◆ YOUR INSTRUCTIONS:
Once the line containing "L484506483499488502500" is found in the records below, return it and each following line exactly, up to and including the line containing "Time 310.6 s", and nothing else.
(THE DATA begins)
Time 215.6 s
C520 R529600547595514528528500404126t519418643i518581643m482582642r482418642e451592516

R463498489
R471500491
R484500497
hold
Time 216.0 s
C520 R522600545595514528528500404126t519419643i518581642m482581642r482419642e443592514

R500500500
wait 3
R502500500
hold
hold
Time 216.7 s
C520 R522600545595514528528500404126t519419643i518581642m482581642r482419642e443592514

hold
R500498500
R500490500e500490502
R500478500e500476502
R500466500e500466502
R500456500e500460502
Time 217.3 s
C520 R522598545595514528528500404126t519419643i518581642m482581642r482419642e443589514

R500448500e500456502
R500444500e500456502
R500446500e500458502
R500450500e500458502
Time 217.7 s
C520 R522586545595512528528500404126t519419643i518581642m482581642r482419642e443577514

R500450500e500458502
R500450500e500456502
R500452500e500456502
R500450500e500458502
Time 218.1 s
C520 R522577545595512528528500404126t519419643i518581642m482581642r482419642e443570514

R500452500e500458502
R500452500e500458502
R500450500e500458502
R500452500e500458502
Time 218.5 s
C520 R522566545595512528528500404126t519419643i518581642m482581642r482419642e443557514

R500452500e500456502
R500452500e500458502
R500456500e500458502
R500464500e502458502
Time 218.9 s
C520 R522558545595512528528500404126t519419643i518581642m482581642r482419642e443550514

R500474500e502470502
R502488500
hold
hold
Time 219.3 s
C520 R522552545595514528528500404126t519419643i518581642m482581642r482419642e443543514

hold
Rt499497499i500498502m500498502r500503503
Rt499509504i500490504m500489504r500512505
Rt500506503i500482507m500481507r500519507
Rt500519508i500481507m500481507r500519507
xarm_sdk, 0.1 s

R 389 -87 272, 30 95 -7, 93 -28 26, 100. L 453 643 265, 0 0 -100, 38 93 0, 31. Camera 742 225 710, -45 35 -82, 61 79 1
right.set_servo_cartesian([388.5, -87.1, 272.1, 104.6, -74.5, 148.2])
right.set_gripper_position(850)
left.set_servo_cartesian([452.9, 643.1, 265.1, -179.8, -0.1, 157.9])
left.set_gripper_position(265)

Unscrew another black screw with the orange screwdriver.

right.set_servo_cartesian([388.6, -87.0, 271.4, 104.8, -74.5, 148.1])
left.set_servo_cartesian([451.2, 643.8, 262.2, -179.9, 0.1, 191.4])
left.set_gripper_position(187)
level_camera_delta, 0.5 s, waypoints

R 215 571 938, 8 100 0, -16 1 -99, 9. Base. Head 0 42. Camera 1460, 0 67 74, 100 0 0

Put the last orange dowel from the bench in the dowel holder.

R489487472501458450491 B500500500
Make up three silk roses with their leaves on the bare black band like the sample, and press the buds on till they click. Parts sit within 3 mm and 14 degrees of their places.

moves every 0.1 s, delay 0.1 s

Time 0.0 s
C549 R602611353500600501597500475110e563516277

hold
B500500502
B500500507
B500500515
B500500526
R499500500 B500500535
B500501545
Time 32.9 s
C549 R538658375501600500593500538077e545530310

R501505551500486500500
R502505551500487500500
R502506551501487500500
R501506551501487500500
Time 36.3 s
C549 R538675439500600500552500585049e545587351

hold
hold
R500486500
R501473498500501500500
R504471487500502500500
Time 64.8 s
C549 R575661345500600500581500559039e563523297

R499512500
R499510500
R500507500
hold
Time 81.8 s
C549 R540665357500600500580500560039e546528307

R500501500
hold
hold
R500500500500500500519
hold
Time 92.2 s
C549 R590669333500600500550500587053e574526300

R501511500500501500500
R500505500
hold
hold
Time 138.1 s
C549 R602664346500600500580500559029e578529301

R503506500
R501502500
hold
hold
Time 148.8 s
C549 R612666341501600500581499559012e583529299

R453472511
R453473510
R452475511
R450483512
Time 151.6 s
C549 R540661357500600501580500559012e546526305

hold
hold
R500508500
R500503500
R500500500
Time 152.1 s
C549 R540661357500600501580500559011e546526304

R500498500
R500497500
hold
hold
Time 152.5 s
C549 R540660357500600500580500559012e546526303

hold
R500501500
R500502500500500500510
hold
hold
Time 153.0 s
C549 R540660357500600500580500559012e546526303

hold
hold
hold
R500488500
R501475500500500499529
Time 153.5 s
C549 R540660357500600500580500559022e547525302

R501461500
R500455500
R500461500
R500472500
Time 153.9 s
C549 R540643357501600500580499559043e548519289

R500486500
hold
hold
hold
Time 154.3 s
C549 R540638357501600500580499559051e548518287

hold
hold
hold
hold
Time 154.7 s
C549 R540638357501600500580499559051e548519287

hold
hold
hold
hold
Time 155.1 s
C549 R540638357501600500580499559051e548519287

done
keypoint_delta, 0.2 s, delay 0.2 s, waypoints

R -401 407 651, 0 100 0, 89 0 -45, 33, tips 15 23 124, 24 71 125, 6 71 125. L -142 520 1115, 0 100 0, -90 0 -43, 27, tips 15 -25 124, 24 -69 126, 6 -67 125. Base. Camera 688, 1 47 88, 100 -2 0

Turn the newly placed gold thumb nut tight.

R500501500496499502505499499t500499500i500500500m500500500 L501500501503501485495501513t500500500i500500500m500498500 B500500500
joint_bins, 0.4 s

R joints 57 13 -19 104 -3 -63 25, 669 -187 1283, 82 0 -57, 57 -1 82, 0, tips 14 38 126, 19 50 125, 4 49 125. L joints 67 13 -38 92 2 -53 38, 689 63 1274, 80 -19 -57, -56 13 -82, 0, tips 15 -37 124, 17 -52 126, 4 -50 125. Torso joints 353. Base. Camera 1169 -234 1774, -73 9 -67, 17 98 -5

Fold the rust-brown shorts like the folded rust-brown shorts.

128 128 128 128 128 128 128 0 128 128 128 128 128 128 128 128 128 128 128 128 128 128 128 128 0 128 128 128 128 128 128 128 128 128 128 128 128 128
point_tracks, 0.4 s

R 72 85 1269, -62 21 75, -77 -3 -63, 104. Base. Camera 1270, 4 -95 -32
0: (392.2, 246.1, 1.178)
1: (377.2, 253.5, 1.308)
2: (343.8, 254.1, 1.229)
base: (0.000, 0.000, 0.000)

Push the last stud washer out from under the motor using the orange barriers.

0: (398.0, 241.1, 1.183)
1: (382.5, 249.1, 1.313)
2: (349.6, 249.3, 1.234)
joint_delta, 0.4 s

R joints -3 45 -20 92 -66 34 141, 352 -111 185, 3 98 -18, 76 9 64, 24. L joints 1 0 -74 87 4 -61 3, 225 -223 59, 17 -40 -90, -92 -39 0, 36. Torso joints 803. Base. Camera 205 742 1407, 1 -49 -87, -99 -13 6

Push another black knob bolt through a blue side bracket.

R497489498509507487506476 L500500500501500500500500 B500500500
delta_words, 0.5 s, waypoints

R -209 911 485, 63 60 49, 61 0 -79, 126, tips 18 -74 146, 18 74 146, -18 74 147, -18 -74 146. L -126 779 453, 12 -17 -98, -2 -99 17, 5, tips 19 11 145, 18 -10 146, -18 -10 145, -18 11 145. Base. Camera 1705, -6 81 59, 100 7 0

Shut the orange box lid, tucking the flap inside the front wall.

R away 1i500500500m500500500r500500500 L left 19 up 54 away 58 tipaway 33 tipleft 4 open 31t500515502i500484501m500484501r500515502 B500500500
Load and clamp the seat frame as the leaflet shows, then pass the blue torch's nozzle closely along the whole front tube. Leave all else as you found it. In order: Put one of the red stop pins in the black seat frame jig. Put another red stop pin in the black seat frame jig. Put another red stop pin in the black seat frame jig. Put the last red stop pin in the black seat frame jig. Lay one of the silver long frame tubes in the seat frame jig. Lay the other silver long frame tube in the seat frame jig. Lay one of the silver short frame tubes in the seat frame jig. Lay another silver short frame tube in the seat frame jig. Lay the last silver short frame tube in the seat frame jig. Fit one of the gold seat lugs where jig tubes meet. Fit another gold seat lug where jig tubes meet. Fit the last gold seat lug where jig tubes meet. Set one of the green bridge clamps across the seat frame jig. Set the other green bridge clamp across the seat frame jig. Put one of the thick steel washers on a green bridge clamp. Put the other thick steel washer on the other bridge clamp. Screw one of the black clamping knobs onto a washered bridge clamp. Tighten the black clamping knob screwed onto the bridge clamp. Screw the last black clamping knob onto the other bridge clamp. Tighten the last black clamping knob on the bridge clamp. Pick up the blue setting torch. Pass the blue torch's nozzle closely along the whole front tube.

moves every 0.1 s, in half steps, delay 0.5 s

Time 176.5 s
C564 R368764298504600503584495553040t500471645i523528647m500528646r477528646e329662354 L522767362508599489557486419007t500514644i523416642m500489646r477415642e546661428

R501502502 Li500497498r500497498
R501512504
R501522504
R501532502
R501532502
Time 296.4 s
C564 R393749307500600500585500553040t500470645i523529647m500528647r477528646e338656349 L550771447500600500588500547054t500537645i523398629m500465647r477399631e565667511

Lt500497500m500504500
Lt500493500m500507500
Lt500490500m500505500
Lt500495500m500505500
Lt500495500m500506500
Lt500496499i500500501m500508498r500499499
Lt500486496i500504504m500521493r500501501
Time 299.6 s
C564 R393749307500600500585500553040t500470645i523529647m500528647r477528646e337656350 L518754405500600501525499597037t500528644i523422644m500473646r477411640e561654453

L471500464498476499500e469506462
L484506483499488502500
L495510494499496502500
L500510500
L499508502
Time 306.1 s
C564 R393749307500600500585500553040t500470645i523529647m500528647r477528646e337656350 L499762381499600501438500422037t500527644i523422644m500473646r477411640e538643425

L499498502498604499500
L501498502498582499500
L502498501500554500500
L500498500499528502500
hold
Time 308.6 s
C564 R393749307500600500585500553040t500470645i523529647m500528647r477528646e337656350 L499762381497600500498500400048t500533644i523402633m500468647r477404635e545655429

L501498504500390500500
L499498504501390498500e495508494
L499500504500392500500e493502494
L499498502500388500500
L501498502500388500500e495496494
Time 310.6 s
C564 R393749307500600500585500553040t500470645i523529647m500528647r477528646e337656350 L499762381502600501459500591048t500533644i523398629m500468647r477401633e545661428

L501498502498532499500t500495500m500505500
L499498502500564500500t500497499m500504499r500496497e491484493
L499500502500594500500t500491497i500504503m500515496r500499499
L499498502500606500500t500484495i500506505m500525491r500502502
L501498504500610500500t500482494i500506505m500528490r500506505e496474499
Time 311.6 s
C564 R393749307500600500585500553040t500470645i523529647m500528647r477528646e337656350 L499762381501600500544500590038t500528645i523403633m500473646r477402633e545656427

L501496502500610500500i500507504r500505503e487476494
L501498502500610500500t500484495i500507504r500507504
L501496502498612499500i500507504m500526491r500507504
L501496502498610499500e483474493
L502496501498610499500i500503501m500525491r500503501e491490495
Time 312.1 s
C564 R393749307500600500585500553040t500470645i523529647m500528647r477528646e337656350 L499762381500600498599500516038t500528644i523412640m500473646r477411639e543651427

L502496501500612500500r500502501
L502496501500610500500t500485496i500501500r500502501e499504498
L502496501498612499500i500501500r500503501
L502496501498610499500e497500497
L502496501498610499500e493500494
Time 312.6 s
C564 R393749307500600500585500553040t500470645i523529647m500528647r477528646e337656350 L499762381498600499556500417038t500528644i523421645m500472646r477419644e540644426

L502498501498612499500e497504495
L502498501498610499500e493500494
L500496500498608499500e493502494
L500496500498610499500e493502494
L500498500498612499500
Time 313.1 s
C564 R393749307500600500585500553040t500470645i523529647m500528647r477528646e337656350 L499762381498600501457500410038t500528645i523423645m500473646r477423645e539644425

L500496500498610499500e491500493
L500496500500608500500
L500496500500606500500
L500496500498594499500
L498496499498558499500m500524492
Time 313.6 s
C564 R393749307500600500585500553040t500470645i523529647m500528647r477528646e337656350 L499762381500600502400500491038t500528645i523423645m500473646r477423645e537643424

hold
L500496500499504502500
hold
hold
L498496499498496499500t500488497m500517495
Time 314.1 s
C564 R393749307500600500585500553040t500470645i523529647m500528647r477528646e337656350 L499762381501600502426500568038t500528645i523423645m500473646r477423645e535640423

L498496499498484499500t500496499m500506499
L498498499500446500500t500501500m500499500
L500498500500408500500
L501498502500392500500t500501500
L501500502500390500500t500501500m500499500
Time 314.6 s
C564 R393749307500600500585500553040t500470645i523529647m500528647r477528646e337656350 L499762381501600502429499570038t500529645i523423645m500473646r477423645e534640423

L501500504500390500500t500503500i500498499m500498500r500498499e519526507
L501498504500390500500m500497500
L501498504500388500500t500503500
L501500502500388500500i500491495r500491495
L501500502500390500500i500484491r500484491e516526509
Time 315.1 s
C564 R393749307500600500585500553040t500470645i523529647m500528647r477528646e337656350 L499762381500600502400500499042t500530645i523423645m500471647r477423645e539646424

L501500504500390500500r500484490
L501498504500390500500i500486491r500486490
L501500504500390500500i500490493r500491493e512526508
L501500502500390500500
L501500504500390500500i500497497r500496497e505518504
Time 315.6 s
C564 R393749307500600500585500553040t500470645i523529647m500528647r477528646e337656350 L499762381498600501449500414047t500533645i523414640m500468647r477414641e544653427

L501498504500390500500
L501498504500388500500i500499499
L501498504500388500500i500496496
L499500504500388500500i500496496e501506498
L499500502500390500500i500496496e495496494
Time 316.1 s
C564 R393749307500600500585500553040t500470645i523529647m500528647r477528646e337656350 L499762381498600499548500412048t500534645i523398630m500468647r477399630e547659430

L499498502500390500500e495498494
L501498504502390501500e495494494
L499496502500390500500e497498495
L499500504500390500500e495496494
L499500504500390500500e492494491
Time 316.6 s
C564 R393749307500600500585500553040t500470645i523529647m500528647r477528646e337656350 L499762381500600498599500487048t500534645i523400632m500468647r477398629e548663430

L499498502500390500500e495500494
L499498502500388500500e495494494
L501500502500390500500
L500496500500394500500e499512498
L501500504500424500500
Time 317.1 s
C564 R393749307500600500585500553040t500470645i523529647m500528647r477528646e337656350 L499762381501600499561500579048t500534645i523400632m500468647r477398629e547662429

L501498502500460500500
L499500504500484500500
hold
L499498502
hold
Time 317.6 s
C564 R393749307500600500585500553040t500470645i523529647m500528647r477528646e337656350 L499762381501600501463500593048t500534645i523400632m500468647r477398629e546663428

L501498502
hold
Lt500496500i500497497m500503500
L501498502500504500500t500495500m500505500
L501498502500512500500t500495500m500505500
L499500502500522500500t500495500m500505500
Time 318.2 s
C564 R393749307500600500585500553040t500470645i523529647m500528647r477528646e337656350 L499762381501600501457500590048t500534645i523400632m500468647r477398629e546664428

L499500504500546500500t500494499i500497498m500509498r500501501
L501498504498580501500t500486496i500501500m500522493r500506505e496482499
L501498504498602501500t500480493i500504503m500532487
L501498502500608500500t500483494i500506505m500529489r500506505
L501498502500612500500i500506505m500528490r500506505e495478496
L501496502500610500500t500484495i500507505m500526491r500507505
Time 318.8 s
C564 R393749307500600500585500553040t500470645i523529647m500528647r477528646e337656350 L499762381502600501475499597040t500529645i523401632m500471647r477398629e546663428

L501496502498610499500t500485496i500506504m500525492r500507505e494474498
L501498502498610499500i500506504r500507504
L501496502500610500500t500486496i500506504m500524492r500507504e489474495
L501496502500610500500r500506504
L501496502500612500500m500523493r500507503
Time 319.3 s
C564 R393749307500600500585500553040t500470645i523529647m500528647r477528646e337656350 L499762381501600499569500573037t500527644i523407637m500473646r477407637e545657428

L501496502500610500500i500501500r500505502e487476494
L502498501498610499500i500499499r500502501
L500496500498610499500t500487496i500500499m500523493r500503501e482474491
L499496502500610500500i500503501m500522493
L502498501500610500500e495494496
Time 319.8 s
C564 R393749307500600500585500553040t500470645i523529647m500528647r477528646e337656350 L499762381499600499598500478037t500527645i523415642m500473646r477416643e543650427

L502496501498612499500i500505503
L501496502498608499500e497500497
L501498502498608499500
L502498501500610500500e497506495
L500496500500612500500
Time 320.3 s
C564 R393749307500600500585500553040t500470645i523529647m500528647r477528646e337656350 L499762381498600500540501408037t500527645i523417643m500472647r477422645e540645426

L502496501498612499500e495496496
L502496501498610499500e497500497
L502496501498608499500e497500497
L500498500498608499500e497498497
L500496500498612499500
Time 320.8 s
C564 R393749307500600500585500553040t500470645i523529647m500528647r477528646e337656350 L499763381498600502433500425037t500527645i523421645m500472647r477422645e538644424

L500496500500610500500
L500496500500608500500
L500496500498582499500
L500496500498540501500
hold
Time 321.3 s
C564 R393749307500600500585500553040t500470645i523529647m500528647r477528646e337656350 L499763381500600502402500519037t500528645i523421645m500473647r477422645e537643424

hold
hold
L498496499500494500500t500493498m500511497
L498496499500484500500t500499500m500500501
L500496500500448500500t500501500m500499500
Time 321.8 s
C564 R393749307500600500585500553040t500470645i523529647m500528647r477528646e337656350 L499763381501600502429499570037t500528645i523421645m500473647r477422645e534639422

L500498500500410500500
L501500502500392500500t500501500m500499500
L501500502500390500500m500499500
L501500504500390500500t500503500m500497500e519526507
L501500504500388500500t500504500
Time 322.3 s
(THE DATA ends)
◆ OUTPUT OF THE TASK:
L484506483499488502500
L495510494499496502500
L500510500
L499508502
Time 306.1 s
C564 R393749307500600500585500553040t500470645i523529647m500528647r477528646e337656350 L499762381499600501438500422037t500527644i523422644m500473646r477411640e538643425

L499498502498604499500
L501498502498582499500
L502498501500554500500
L500498500499528502500
hold
Time 308.6 s
C564 R393749307500600500585500553040t500470645i523529647m500528647r477528646e337656350 L499762381497600500498500400048t500533644i523402633m500468647r477404635e545655429

L501498504500390500500
L499498504501390498500e495508494
L499500504500392500500e493502494
L499498502500388500500
L501498502500388500500e495496494
Time 310.6 s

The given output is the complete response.